Cloud announced plans on Monday to launch a marketplace next year where website owners can sell AI modelers access to scrape their sites’ content. The marketplace is the latest step in a larger plan by Cloudflare CEO Matthew Prince to give publishers more control over how and when AI bots scrape their sites.
“If we don’t reward creators in any way, they’re going to stop creating, and that’s the problem that needs to be solved,” Prince told TechCrunch.
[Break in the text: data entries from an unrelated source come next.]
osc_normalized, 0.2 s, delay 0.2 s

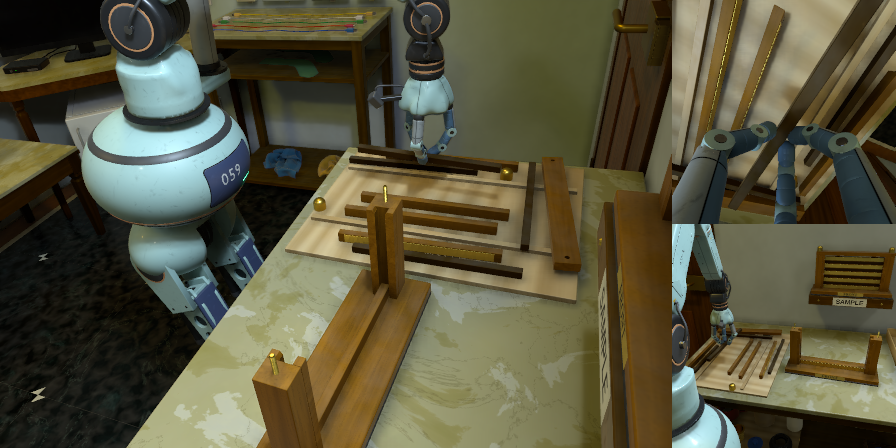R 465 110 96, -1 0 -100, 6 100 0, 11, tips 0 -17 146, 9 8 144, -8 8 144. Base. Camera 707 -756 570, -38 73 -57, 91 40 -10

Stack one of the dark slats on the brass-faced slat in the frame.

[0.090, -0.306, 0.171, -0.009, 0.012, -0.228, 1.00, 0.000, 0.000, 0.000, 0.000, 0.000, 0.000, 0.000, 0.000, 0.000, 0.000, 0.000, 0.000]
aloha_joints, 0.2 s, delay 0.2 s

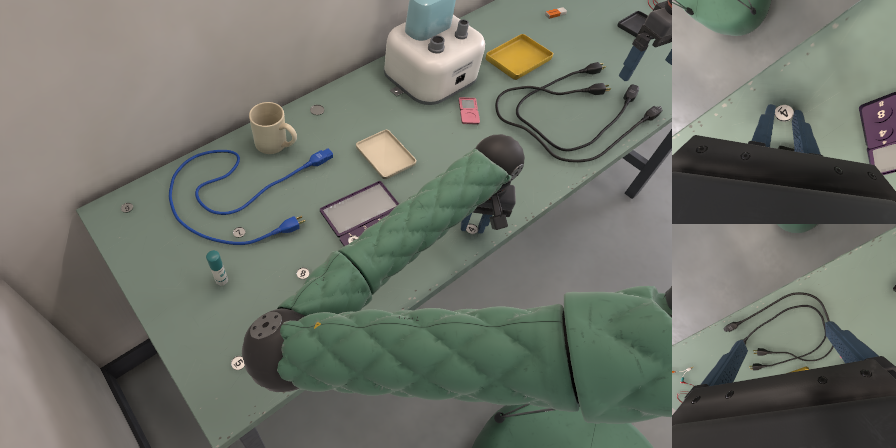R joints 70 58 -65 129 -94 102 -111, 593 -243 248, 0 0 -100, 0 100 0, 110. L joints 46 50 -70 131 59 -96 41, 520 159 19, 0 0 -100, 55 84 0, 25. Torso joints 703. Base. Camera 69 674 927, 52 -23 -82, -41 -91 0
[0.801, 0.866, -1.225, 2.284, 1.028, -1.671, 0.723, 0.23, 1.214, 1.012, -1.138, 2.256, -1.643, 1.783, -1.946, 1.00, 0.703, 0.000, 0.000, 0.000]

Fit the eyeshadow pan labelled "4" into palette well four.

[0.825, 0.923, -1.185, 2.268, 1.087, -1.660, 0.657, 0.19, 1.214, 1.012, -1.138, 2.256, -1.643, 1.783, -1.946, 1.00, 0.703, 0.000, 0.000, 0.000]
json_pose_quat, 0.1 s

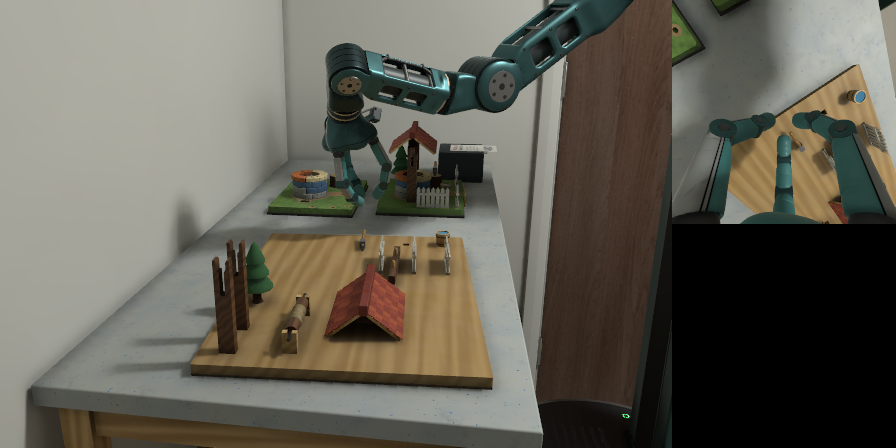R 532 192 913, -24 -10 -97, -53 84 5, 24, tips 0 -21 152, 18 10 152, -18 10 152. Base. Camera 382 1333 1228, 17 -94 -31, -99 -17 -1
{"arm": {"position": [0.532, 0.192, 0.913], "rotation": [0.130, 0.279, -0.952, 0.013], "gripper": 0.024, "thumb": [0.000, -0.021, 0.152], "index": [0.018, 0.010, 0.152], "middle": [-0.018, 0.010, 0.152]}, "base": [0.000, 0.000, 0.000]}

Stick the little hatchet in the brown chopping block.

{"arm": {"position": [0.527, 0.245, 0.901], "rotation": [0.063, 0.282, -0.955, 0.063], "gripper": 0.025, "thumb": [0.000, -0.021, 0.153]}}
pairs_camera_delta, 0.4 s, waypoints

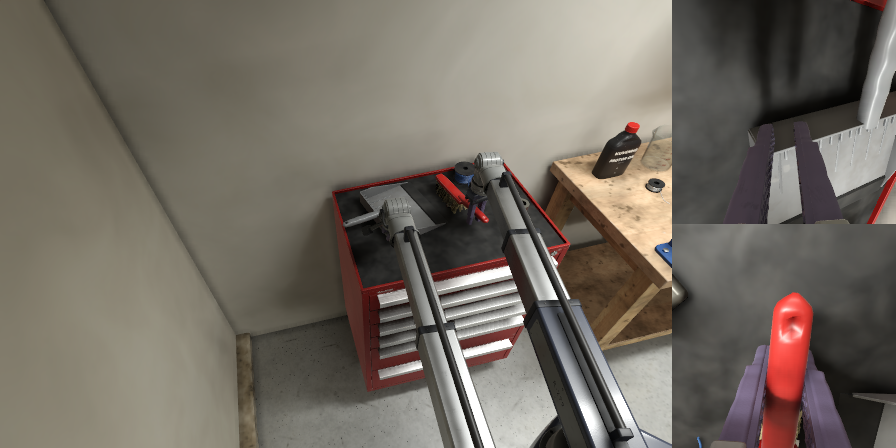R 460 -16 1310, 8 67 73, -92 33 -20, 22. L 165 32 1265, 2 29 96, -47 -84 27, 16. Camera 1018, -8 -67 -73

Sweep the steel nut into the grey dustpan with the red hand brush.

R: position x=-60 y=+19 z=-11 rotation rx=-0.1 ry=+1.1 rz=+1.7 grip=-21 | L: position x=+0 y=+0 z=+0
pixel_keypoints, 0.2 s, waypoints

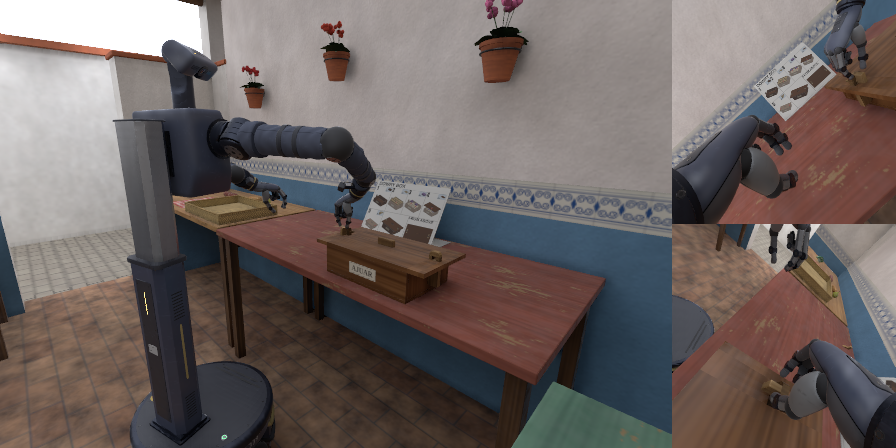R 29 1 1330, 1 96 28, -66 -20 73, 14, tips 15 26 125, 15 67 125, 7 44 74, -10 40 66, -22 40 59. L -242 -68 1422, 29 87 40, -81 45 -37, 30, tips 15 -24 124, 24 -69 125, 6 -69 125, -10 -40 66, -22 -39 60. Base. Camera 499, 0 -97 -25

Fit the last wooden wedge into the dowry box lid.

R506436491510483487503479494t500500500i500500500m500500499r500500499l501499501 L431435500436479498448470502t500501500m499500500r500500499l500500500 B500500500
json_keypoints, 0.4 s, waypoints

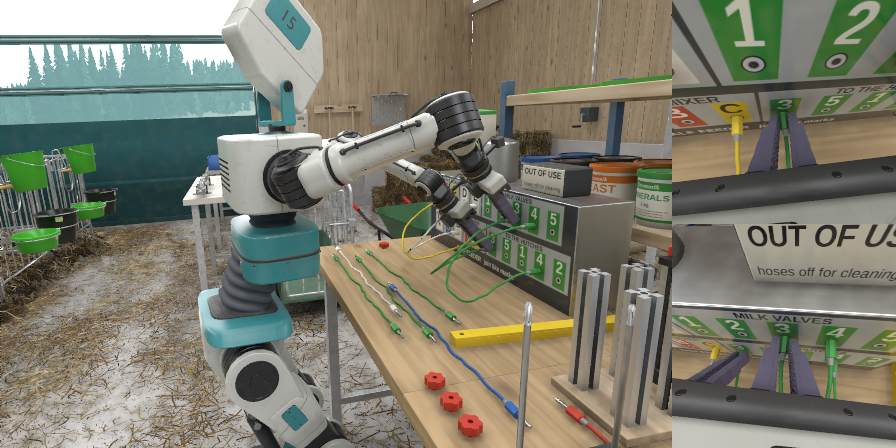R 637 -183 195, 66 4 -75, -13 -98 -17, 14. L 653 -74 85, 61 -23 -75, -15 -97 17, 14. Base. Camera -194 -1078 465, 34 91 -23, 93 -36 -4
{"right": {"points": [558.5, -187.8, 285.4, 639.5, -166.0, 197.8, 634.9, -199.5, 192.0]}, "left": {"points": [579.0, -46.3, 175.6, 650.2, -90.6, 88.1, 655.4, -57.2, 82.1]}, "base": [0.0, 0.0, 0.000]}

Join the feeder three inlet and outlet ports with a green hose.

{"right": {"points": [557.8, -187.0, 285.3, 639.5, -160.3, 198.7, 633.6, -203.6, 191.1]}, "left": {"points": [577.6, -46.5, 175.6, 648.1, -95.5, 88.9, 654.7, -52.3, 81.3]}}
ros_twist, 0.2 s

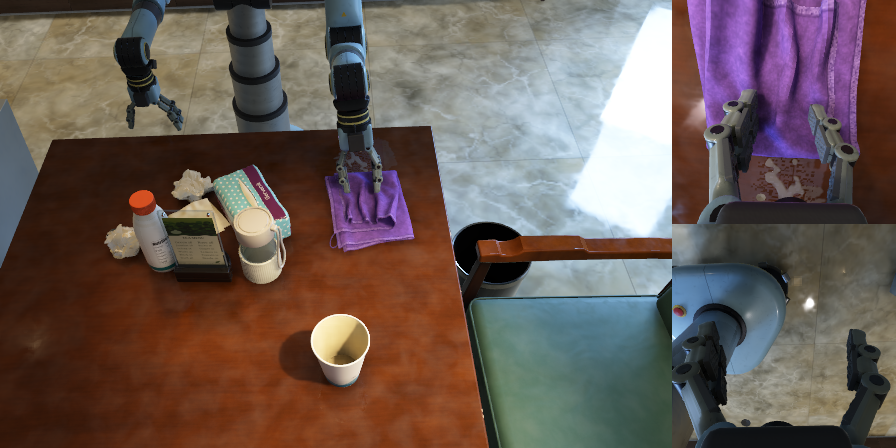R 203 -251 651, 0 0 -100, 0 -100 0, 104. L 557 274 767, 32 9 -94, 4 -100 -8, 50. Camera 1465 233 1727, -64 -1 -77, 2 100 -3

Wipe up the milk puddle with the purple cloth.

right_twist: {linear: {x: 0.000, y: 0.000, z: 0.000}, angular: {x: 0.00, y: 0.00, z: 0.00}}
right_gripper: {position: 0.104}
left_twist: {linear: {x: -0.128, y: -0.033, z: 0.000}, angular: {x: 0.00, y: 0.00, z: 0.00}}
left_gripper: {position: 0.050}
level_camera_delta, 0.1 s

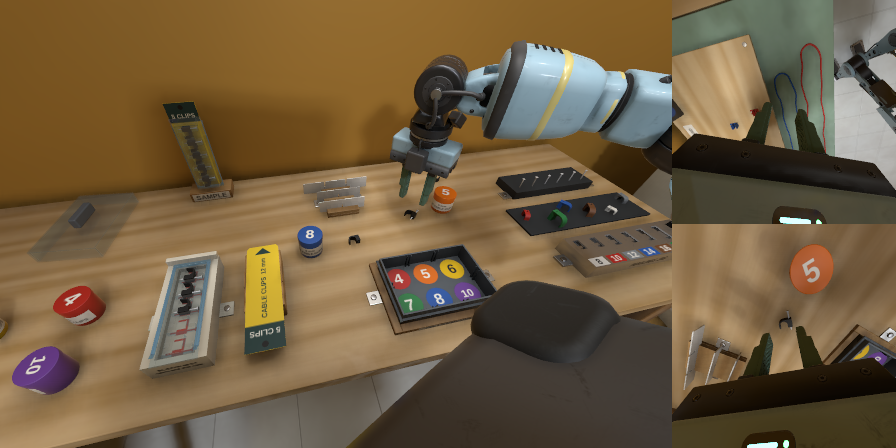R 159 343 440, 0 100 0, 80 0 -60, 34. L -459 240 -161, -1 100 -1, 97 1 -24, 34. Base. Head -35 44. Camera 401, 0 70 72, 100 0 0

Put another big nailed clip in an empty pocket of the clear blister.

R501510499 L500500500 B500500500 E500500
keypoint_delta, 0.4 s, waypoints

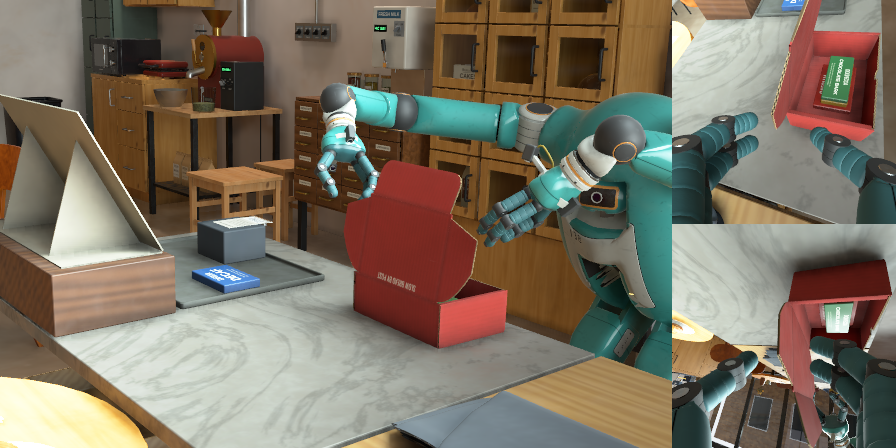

As a first step in its modern plan, Cloudflare on Monday launched a free monitoring tool for customers called AI Audit. Site owners will get a dashboard to view analytics about why, when, and how often AI models crawl their sites for information. Cloudflare will also let customers block AI bots on their sites with the click of a button. Site owners can block all web scrapers with AI Audit, or allow specific web scrapers if they have offers or believe their scraping is beneficial.
The AI Audit demo shared with TechCrunch shows how site owners can apply the tool. It can see where every scraper that visits your site is coming from, and it also offers select windows to see how many times scrapers from OpenAI, Meta, Amazon, and other AI model providers have visited your site.
Cloudflare is trying to solve a problem hanging over the AI industry: How will smaller publishers survive in the AI era if people apply ChatGPT instead of their website? Currently, AI model providers scour thousands of petite websites for information to feed their LLMs. While some larger publishers have struck deals with OpenAI to license content, most websites get nothing, but their content continues to be fed into popular AI models every day. This could disrupt many websites’ business models, cutting into traffic they desperately need.
Earlier this summer, AI-powered search startup Perplexity was accused of scraping websites that intentionally indicated they didn’t want to be indexed using the Robots Exclusion Protocol. Shortly after, Cloudflare rolled out a button to give customers the ability to block all AI bots with a single click.
“It was an expression of the frustration we were hearing where people felt their content was being stolen,” Prince said.
Some website owners told Business Insider that AI bots are crawling their sites so much, it was like a DDoS attack paralyzed their servers. Having your site scraped can not only be annoying, but it can literally enhance your cloud bill and impact your service.
But what if you want to block Perplexity bots but not OpenAI? Prince tells TechCrunch that Cloudflare customers are asking for tools that let them choose which AI models have access to their sites. Cloudflare’s modern tools, launching today, will let customers block some AI bots while allowing others through.
Even immense publishers that have licensing deals with OpenAI—such as TIME, Condé Nast, and The Atlantic—have relatively little insight into how much ChatGPT is scraping their sites, according to Prince. Many of them have to accept what OpenAI tells them, but the answer determines whether publishers get a good licensing deal or not.
Cloudflare’s marketplace, which will launch next year, is designed to enable smaller publishers to strike deals with AI model providers.
“Let’s give you all the ability to do what only Reddit and Quora and the big publishers in the world have done before,” Prince said. “What if we let you set, in practice, a price for accessing and downloading content to these systems.”
While it’s a bold idea, Cloudflare isn’t sharing a fully fleshed-out idea of what its marketplace will look like. Prince says websites could charge AI model providers based on the rates at which they scrape individual websites, but it’s unclear how much they’d actually pay. He also says websites could charge a monetary fee for scraping, or simply ask AI labs to give them credit. The details are unclear.
While AI companies may initially be reluctant to pay for content they currently get for free, the Cloudflare CEO says he believes it will ultimately be good for the AI ecosystem. Prince says the current landscape, where some AI companies never pay for content, is not sustainable.